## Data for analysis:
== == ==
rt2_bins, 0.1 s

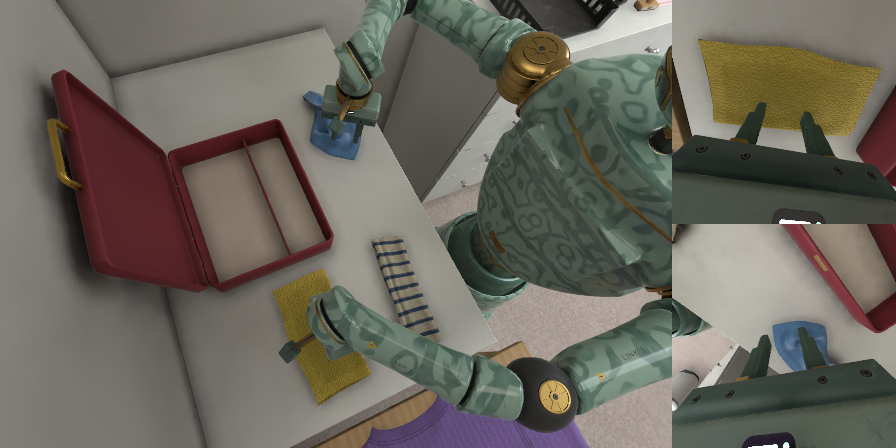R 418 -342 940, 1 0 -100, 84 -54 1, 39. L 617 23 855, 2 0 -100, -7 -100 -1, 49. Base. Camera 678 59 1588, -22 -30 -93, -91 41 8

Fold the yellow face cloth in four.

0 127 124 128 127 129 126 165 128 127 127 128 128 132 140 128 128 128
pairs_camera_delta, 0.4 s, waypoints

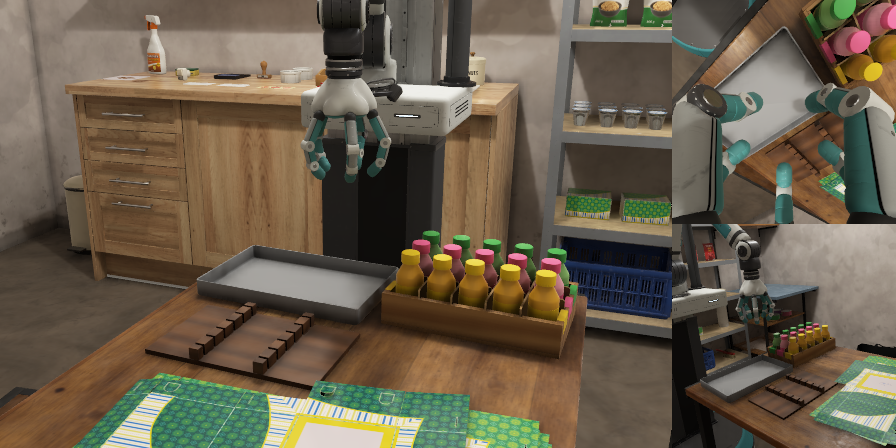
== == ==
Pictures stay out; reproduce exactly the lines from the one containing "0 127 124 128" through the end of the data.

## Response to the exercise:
0 127 124 128 127 129 126 165 128 127 127 128 128 132 140 128 128 128
pairs_camera_delta, 0.4 s, waypoints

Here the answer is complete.